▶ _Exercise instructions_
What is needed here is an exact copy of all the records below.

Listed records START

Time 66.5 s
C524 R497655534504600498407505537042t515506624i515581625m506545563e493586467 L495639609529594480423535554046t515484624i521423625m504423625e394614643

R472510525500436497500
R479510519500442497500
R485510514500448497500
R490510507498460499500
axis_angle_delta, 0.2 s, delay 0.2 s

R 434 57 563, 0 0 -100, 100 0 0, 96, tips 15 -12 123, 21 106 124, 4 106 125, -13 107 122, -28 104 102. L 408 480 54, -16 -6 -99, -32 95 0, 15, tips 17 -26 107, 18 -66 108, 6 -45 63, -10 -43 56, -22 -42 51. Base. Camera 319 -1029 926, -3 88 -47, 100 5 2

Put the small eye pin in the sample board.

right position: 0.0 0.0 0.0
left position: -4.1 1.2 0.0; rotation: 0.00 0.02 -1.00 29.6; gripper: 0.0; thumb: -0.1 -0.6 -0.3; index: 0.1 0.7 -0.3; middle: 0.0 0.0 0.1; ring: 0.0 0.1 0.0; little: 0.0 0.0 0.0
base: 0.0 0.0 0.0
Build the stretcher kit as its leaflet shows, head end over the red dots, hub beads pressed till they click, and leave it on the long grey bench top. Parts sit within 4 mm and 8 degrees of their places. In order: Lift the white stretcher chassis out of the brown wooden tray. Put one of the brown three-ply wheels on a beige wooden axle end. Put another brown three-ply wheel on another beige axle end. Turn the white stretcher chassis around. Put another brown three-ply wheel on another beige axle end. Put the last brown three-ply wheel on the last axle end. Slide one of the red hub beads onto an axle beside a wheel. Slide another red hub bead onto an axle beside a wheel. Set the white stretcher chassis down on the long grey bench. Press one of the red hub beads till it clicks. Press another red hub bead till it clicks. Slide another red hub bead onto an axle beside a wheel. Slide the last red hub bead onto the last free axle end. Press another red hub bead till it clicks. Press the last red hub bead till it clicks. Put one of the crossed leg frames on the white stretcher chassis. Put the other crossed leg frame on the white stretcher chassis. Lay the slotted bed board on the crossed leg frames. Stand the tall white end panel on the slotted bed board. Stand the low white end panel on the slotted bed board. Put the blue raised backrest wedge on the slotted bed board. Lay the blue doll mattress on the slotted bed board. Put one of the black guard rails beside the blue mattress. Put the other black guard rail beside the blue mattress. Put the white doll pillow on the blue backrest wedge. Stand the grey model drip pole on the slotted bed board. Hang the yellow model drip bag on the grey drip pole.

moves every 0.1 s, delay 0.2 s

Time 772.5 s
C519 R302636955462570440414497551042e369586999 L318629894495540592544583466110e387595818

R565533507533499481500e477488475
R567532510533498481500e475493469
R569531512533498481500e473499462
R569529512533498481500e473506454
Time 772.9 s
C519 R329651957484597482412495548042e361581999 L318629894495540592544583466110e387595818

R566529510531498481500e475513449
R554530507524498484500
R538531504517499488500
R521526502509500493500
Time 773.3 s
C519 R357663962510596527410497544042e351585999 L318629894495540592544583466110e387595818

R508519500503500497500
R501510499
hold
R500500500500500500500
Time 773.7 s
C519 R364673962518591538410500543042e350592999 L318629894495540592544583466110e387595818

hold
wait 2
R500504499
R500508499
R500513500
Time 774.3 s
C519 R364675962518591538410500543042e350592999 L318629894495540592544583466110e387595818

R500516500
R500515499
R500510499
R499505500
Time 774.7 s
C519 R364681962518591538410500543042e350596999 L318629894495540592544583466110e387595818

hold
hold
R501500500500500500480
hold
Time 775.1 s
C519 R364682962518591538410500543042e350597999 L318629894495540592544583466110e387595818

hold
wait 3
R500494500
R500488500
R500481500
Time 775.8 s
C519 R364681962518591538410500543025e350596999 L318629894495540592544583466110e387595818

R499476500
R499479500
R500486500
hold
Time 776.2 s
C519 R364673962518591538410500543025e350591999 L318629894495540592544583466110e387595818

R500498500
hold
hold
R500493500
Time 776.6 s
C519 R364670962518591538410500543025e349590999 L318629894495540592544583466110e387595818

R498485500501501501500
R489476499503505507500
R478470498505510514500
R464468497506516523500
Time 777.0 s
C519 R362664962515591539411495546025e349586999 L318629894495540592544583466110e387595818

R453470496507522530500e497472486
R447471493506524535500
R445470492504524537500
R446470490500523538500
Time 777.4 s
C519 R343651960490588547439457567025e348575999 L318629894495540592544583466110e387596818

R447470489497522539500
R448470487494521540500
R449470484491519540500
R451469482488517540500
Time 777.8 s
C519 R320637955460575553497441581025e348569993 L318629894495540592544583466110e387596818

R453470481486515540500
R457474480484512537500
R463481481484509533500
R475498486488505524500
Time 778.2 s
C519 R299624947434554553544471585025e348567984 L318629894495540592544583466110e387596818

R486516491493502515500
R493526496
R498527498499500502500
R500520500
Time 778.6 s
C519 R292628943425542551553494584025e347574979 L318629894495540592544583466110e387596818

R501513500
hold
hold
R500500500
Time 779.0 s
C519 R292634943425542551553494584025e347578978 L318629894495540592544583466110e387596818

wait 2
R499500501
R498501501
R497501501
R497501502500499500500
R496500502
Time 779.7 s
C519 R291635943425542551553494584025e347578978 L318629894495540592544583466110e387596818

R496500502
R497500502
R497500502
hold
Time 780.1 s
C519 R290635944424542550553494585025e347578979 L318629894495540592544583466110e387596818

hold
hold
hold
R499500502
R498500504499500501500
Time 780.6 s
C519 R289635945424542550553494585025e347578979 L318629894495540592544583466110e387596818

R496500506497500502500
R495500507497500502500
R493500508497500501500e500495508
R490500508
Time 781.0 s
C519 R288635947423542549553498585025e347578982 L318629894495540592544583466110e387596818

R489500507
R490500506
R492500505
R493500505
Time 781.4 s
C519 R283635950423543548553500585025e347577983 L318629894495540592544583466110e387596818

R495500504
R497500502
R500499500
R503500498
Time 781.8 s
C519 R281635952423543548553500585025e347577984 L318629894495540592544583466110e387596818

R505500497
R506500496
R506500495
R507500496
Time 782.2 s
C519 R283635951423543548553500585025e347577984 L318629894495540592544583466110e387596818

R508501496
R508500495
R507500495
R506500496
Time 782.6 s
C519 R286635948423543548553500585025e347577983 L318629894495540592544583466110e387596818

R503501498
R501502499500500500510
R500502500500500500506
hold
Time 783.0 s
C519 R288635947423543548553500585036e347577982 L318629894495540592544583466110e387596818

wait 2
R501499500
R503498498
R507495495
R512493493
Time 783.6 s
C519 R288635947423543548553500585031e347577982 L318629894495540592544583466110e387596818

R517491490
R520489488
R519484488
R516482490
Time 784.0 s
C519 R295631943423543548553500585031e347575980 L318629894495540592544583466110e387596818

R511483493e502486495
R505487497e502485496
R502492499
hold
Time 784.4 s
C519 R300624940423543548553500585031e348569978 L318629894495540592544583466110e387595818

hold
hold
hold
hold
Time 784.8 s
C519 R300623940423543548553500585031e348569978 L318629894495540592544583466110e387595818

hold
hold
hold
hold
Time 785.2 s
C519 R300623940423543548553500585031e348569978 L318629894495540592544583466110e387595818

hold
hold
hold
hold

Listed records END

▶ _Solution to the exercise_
Time 66.5 s
C524 R497655534504600498407505537042t515506624i515581625m506545563e493586467 L495639609529594480423535554046t515484624i521423625m504423625e394614643

R472510525500436497500
R479510519500442497500
R485510514500448497500
R490510507498460499500
axis_angle_delta, 0.2 s, delay 0.2 s

R 434 57 563, 0 0 -100, 100 0 0, 96, tips 15 -12 123, 21 106 124, 4 106 125, -13 107 122, -28 104 102. L 408 480 54, -16 -6 -99, -32 95 0, 15, tips 17 -26 107, 18 -66 108, 6 -45 63, -10 -43 56, -22 -42 51. Base. Camera 319 -1029 926, -3 88 -47, 100 5 2

Put the small eye pin in the sample board.

right position: 0.0 0.0 0.0
left position: -4.1 1.2 0.0; rotation: 0.00 0.02 -1.00 29.6; gripper: 0.0; thumb: -0.1 -0.6 -0.3; index: 0.1 0.7 -0.3; middle: 0.0 0.0 0.1; ring: 0.0 0.1 0.0; little: 0.0 0.0 0.0
base: 0.0 0.0 0.0
Build the stretcher kit as its leaflet shows, head end over the red dots, hub beads pressed till they click, and leave it on the long grey bench top. Parts sit within 4 mm and 8 degrees of their places. In order: Lift the white stretcher chassis out of the brown wooden tray. Put one of the brown three-ply wheels on a beige wooden axle end. Put another brown three-ply wheel on another beige axle end. Turn the white stretcher chassis around. Put another brown three-ply wheel on another beige axle end. Put the last brown three-ply wheel on the last axle end. Slide one of the red hub beads onto an axle beside a wheel. Slide another red hub bead onto an axle beside a wheel. Set the white stretcher chassis down on the long grey bench. Press one of the red hub beads till it clicks. Press another red hub bead till it clicks. Slide another red hub bead onto an axle beside a wheel. Slide the last red hub bead onto the last free axle end. Press another red hub bead till it clicks. Press the last red hub bead till it clicks. Put one of the crossed leg frames on the white stretcher chassis. Put the other crossed leg frame on the white stretcher chassis. Lay the slotted bed board on the crossed leg frames. Stand the tall white end panel on the slotted bed board. Stand the low white end panel on the slotted bed board. Put the blue raised backrest wedge on the slotted bed board. Lay the blue doll mattress on the slotted bed board. Put one of the black guard rails beside the blue mattress. Put the other black guard rail beside the blue mattress. Put the white doll pillow on the blue backrest wedge. Stand the grey model drip pole on the slotted bed board. Hang the yellow model drip bag on the grey drip pole.

moves every 0.1 s, delay 0.2 s

Time 772.5 s
C519 R302636955462570440414497551042e369586999 L318629894495540592544583466110e387595818

R565533507533499481500e477488475
R567532510533498481500e475493469
R569531512533498481500e473499462
R569529512533498481500e473506454
Time 772.9 s
C519 R329651957484597482412495548042e361581999 L318629894495540592544583466110e387595818

R566529510531498481500e475513449
R554530507524498484500
R538531504517499488500
R521526502509500493500
Time 773.3 s
C519 R357663962510596527410497544042e351585999 L318629894495540592544583466110e387595818

R508519500503500497500
R501510499
hold
R500500500500500500500
Time 773.7 s
C519 R364673962518591538410500543042e350592999 L318629894495540592544583466110e387595818

hold
wait 2
R500504499
R500508499
R500513500
Time 774.3 s
C519 R364675962518591538410500543042e350592999 L318629894495540592544583466110e387595818

R500516500
R500515499
R500510499
R499505500
Time 774.7 s
C519 R364681962518591538410500543042e350596999 L318629894495540592544583466110e387595818

hold
hold
R501500500500500500480
hold
Time 775.1 s
C519 R364682962518591538410500543042e350597999 L318629894495540592544583466110e387595818

hold
wait 3
R500494500
R500488500
R500481500
Time 775.8 s
C519 R364681962518591538410500543025e350596999 L318629894495540592544583466110e387595818

R499476500
R499479500
R500486500
hold
Time 776.2 s
C519 R364673962518591538410500543025e350591999 L318629894495540592544583466110e387595818

R500498500
hold
hold
R500493500
Time 776.6 s
C519 R364670962518591538410500543025e349590999 L318629894495540592544583466110e387595818

R498485500501501501500
R489476499503505507500
R478470498505510514500
R464468497506516523500
Time 777.0 s
C519 R362664962515591539411495546025e349586999 L318629894495540592544583466110e387595818

R453470496507522530500e497472486
R447471493506524535500
R445470492504524537500
R446470490500523538500
Time 777.4 s
C519 R343651960490588547439457567025e348575999 L318629894495540592544583466110e387596818

R447470489497522539500
R448470487494521540500
R449470484491519540500
R451469482488517540500
Time 777.8 s
C519 R320637955460575553497441581025e348569993 L318629894495540592544583466110e387596818

R453470481486515540500
R457474480484512537500
R463481481484509533500
R475498486488505524500
Time 778.2 s
C519 R299624947434554553544471585025e348567984 L318629894495540592544583466110e387596818

R486516491493502515500
R493526496
R498527498499500502500
R500520500
Time 778.6 s
C519 R292628943425542551553494584025e347574979 L318629894495540592544583466110e387596818

R501513500
hold
hold
R500500500
Time 779.0 s
C519 R292634943425542551553494584025e347578978 L318629894495540592544583466110e387596818

wait 2
R499500501
R498501501
R497501501
R497501502500499500500
R496500502
Time 779.7 s
C519 R291635943425542551553494584025e347578978 L318629894495540592544583466110e387596818

R496500502
R497500502
R497500502
hold
Time 780.1 s
C519 R290635944424542550553494585025e347578979 L318629894495540592544583466110e387596818

hold
hold
hold
R499500502
R498500504499500501500
Time 780.6 s
C519 R289635945424542550553494585025e347578979 L318629894495540592544583466110e387596818

R496500506497500502500
R495500507497500502500
R493500508497500501500e500495508
R490500508
Time 781.0 s
C519 R288635947423542549553498585025e347578982 L318629894495540592544583466110e387596818

R489500507
R490500506
R492500505
R493500505
Time 781.4 s
C519 R283635950423543548553500585025e347577983 L318629894495540592544583466110e387596818

R495500504
R497500502
R500499500
R503500498
Time 781.8 s
C519 R281635952423543548553500585025e347577984 L318629894495540592544583466110e387596818

R505500497
R506500496
R506500495
R507500496
Time 782.2 s
C519 R283635951423543548553500585025e347577984 L318629894495540592544583466110e387596818

R508501496
R508500495
R507500495
R506500496
Time 782.6 s
C519 R286635948423543548553500585025e347577983 L318629894495540592544583466110e387596818

R503501498
R501502499500500500510
R500502500500500500506
hold
Time 783.0 s
C519 R288635947423543548553500585036e347577982 L318629894495540592544583466110e387596818

wait 2
R501499500
R503498498
R507495495
R512493493
Time 783.6 s
C519 R288635947423543548553500585031e347577982 L318629894495540592544583466110e387596818

R517491490
R520489488
R519484488
R516482490
Time 784.0 s
C519 R295631943423543548553500585031e347575980 L318629894495540592544583466110e387596818

R511483493e502486495
R505487497e502485496
R502492499
hold
Time 784.4 s
C519 R300624940423543548553500585031e348569978 L318629894495540592544583466110e387595818

hold
hold
hold
hold
Time 784.8 s
C519 R300623940423543548553500585031e348569978 L318629894495540592544583466110e387595818

hold
hold
hold
hold
Time 785.2 s
C519 R300623940423543548553500585031e348569978 L318629894495540592544583466110e387595818

hold
hold
hold
hold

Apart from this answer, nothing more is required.